The effect of N-(6-aminohexyl)-5-chloro-1-naphthalenesulfonamide (W-7) on muscarinic receptor-induced Ca2+ mobilization in a human salivary epithelial cell line.

We have investigated the effect of W-7, a calmodulin (CaM) antagonist, on Ca2+ mobilization in a human salivary epithelial cell line, HSG-PA, after muscarinic receptor stimulation. In a medium containing 1.5 mmol/l Ca2+, W-7 reduced both the maximum peak increase in cytosolic Ca2+ [( Ca2+]i) which follows stimulation by carbachol (Cch, 100 mumol/l) and the sustained nature of the response. Using an experimental approach which allows separate visualization of the intracellular Ca2+ release and extracellular Ca2+ entry phases, W-7 was shown preferentially to inhibit Ca2+ release. At 100 mumol/l W-7, Cch-induced Ca2+ release was completely inhibited, but Cch-induced Ca2+ entry was partially (approximately 40%) maintained.
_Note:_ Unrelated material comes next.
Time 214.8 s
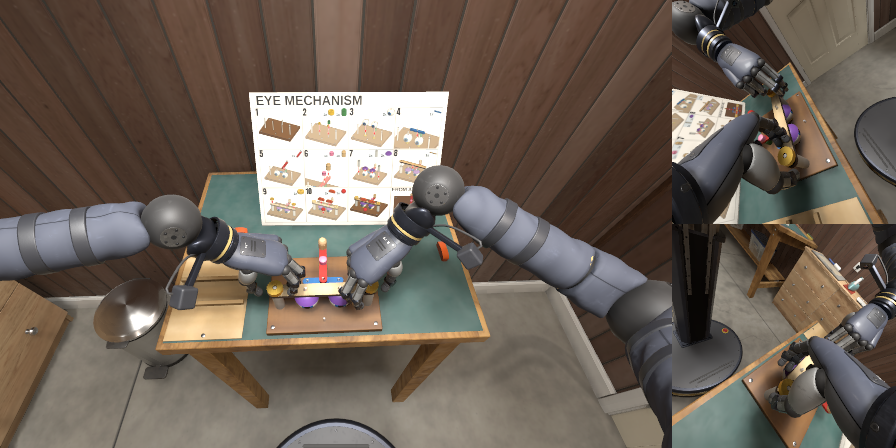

This W-7 residual Ca2+ entry response was abolished when cells were depolarized with high K+ or gramicidin D. W-7 also substantially inhibited Cch-induced inositol trisphosphate (IP3) production (approximately 5%). W-5, a less potent CaM antagonist than W-7, had markedly smaller effects on Cch-induced Ca2+ mobilization and IP3 formation. W-7 (100 mumol/l) completely blocked (comparable to 10 mumol/l atropine) the binding of the muscarinic antagonist [3H] quinuclidinyl benzilate (QNB) to muscarinic receptors on cell membranes, whereas Cch (at 100 mumol/l) had minimal effects on ligand binding. W-7 and W-5 were equipotent in their ability to inhibit [3H] QNB binding. These results suggest that W-7 reduces Ca2+ mobilization in HSG-PA cells by a mechanism which likely involves the antagonism of a CaM regulatory step(s) but may also involve at least a partial blockade of the muscarinic receptor.